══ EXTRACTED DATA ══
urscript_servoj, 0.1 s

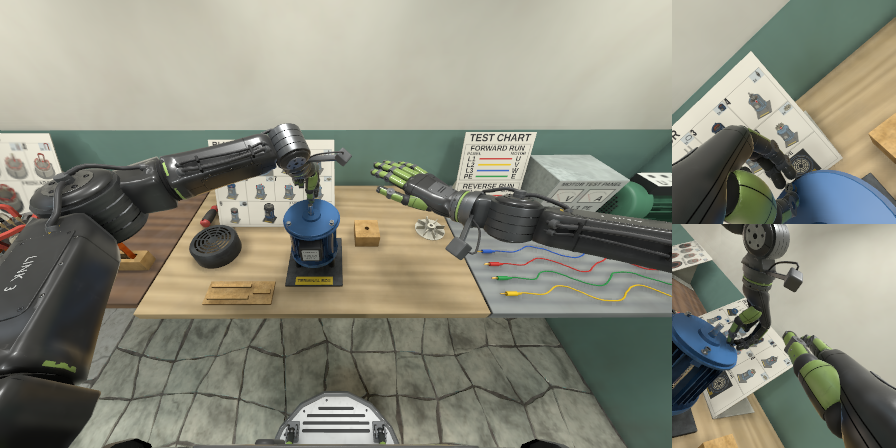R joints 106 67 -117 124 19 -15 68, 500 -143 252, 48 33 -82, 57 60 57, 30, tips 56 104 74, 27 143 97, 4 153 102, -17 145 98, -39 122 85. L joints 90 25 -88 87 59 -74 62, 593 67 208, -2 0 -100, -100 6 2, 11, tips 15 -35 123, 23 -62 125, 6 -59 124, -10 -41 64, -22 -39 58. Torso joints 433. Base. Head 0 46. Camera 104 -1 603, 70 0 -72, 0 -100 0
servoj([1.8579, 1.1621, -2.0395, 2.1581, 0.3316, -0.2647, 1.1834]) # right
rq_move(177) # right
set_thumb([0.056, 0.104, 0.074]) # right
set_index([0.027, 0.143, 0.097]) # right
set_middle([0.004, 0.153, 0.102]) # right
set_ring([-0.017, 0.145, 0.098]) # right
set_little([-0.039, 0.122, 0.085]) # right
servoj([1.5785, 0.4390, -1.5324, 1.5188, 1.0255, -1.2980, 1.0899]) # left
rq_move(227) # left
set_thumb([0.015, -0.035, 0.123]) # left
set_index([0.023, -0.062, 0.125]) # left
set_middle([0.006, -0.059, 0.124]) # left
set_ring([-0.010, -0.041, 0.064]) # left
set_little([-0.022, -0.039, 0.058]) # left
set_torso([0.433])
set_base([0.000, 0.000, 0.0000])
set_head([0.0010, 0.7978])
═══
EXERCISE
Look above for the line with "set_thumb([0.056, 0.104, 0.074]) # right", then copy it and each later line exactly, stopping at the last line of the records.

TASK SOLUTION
set_thumb([0.056, 0.104, 0.074]) # right
set_index([0.027, 0.143, 0.097]) # right
set_middle([0.004, 0.153, 0.102]) # right
set_ring([-0.017, 0.145, 0.098]) # right
set_little([-0.039, 0.122, 0.085]) # right
servoj([1.5785, 0.4390, -1.5324, 1.5188, 1.0255, -1.2980, 1.0899]) # left
rq_move(227) # left
set_thumb([0.015, -0.035, 0.123]) # left
set_index([0.023, -0.062, 0.125]) # left
set_middle([0.006, -0.059, 0.124]) # left
set_ring([-0.010, -0.041, 0.064]) # left
set_little([-0.022, -0.039, 0.058]) # left
set_torso([0.433])
set_base([0.000, 0.000, 0.0000])
set_head([0.0010, 0.7978])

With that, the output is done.